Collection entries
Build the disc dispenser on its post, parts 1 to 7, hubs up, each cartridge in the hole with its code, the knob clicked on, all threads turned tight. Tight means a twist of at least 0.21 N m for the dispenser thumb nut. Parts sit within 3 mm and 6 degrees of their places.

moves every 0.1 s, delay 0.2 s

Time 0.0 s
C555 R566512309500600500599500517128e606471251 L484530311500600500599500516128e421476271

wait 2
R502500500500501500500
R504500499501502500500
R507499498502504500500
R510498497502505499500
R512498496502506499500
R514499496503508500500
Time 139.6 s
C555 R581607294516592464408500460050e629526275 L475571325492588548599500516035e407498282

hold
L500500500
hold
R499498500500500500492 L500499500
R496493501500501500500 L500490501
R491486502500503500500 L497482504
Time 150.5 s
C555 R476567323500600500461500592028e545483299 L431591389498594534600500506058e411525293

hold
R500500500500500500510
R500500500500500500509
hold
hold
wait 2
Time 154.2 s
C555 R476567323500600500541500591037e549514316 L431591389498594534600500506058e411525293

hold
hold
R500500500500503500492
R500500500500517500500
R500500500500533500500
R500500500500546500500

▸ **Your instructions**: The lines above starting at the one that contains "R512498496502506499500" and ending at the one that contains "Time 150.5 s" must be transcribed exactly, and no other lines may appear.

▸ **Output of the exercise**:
R512498496502506499500
R514499496503508500500
Time 139.6 s
C555 R581607294516592464408500460050e629526275 L475571325492588548599500516035e407498282

hold
L500500500
hold
R499498500500500500492 L500499500
R496493501500501500500 L500490501
R491486502500503500500 L497482504
Time 150.5 s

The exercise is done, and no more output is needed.